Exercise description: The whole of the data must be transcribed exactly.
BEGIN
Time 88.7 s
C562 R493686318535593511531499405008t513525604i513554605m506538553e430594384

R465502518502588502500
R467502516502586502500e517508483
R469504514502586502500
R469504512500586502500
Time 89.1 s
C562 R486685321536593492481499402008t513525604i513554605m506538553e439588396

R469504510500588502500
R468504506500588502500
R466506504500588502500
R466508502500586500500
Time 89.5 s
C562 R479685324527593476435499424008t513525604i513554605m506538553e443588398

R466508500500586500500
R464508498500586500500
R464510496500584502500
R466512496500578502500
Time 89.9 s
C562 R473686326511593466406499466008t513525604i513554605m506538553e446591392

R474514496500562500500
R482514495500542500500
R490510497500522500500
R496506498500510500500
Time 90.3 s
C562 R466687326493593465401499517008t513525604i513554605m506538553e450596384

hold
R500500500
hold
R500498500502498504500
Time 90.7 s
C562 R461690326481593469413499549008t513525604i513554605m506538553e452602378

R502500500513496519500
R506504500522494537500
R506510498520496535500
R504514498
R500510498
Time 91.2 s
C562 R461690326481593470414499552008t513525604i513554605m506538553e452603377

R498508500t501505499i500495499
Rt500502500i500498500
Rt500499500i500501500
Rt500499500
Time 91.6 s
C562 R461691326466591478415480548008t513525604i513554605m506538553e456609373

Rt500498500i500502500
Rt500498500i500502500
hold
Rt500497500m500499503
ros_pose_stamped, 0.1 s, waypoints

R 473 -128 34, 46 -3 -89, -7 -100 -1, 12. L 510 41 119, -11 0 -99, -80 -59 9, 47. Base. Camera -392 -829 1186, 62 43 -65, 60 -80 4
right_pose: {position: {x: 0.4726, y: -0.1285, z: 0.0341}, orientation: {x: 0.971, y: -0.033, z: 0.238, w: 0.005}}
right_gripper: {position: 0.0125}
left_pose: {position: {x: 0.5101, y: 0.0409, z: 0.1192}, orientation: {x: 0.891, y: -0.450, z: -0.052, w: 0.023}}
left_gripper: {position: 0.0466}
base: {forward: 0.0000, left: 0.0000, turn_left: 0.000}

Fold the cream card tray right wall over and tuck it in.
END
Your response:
Time 88.7 s
C562 R493686318535593511531499405008t513525604i513554605m506538553e430594384

R465502518502588502500
R467502516502586502500e517508483
R469504514502586502500
R469504512500586502500
Time 89.1 s
C562 R486685321536593492481499402008t513525604i513554605m506538553e439588396

R469504510500588502500
R468504506500588502500
R466506504500588502500
R466508502500586500500
Time 89.5 s
C562 R479685324527593476435499424008t513525604i513554605m506538553e443588398

R466508500500586500500
R464508498500586500500
R464510496500584502500
R466512496500578502500
Time 89.9 s
C562 R473686326511593466406499466008t513525604i513554605m506538553e446591392

R474514496500562500500
R482514495500542500500
R490510497500522500500
R496506498500510500500
Time 90.3 s
C562 R466687326493593465401499517008t513525604i513554605m506538553e450596384

hold
R500500500
hold
R500498500502498504500
Time 90.7 s
C562 R461690326481593469413499549008t513525604i513554605m506538553e452602378

R502500500513496519500
R506504500522494537500
R506510498520496535500
R504514498
R500510498
Time 91.2 s
C562 R461690326481593470414499552008t513525604i513554605m506538553e452603377

R498508500t501505499i500495499
Rt500502500i500498500
Rt500499500i500501500
Rt500499500
Time 91.6 s
C562 R461691326466591478415480548008t513525604i513554605m506538553e456609373

Rt500498500i500502500
Rt500498500i500502500
hold
Rt500497500m500499503
ros_pose_stamped, 0.1 s, waypoints

R 473 -128 34, 46 -3 -89, -7 -100 -1, 12. L 510 41 119, -11 0 -99, -80 -59 9, 47. Base. Camera -392 -829 1186, 62 43 -65, 60 -80 4
right_pose: {position: {x: 0.4726, y: -0.1285, z: 0.0341}, orientation: {x: 0.971, y: -0.033, z: 0.238, w: 0.005}}
right_gripper: {position: 0.0125}
left_pose: {position: {x: 0.5101, y: 0.0409, z: 0.1192}, orientation: {x: 0.891, y: -0.450, z: -0.052, w: 0.023}}
left_gripper: {position: 0.0466}
base: {forward: 0.0000, left: 0.0000, turn_left: 0.000}

Fold the cream card tray right wall over and tuck it in.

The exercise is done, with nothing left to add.